El paseo con Conde por el pueblo y el bosque
Aurora Peregrina Varela Rodriguez
domingo, 30 de abril de 2017, 12:02 h (CET)

Unnamed 6 1

Conde Blanquellty era un caballo saleroso, fresco, fino y muy fiel a las doncellas y yeguas, en ocasiones parecía que quería hablar, y de no ser porque no se entendía nada, podría decirse que lo hacía.

Era un caballo precioso donde los haya, aunque el caballo negro de su hermano era también muy lindo, tenía salero al andar.

Alejandra salía a dar paseos los fines de semana con Conde, pero no todos.

Uno de ellos fue por el pueblo y todos la llamaban “la condesa”.

En el pueblo, atravesó muchas calles apartándose de los coches que pasaban veloces.

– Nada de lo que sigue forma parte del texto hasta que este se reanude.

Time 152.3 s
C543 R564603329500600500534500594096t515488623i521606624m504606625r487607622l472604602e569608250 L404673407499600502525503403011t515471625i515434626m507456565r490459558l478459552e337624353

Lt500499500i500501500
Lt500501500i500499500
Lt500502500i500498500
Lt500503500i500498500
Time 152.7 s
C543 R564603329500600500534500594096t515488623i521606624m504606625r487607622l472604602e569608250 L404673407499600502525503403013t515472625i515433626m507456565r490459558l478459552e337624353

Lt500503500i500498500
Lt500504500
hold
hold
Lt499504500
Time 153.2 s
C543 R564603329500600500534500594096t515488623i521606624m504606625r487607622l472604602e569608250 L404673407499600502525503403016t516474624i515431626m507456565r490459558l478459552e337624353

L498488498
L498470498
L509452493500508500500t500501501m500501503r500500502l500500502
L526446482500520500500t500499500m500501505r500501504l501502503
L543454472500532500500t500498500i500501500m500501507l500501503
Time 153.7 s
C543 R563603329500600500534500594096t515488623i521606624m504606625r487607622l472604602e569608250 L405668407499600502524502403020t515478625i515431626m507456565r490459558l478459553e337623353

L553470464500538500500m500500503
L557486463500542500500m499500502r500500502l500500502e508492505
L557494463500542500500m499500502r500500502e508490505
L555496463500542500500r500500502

A una velocidad superior a la permitida, que era 50km por hora.

Había un hombre que la admiraba en secreto y ese día no pudo más que confesársele, frente a frente, cara a cara.

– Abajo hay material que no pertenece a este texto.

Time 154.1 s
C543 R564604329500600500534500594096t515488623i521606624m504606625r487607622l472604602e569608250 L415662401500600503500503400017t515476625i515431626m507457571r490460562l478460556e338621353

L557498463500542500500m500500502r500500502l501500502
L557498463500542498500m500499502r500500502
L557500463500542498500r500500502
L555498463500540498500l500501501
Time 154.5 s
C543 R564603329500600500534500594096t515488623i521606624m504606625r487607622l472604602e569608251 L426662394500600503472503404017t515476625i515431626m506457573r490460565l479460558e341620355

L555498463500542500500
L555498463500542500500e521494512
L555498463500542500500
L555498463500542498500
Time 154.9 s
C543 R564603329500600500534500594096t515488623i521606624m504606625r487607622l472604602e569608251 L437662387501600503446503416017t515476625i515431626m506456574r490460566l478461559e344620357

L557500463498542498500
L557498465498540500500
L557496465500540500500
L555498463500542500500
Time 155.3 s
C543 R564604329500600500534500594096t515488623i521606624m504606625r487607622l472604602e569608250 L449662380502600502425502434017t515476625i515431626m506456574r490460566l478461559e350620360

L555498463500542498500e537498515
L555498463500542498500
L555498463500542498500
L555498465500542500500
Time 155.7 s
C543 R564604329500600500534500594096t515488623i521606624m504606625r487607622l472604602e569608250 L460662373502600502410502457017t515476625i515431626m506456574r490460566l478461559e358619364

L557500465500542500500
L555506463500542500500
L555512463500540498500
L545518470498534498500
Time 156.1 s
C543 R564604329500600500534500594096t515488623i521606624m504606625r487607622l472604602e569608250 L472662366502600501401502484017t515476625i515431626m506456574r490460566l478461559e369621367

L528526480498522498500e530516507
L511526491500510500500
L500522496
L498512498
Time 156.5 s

-Alejandra, para ahí, detente que debo hablarte.

-¿Qué quieres, molestón?, le contestó a ese ser tan inoportuno.

-Alejandra ven a mi casa o tomamos un chocolatito en una cafetería, ¿quién dice que tú y yo no podamos llegar a entendernos algún día?

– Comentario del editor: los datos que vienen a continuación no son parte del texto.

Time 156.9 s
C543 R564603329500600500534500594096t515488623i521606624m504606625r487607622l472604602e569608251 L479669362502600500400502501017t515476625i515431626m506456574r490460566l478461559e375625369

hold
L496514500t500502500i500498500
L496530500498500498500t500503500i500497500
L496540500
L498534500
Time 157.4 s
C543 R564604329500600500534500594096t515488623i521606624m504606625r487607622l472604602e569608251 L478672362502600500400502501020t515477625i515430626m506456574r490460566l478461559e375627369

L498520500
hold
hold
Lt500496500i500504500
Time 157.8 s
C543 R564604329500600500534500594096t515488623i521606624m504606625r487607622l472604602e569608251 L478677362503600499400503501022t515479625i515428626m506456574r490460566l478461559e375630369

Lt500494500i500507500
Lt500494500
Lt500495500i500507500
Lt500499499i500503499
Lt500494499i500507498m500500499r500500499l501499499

-No me interesas Gabriel. Soy así de clara, como me enseñaron a ser. Así, sin más. ¿Para qué iba a engañarte?. Soy franca. Agua que no has de beber...

-O bajas del caballo o te bajo yo, como que me llamo Gabriel Serafín.

-No puedes.

Pero él fue y la bajó.

Cuando bajando quedaron cuerpo a cuerpo, Alejandra sintió algo por ese hombre que le llevaba unos veinte años, pero no sabía explicar la razón.

Sus brazos fuertes rodeándola, sus labios carnosos y su mirada tan potente, tan dominadora, que le decía:

-Te quiero, te necesito, ven a mí, ven conmigo para siempre.

-No me agarres así -alcanzó a decir.

Pero él la cogió más fuerte y la besó, apasionadamente.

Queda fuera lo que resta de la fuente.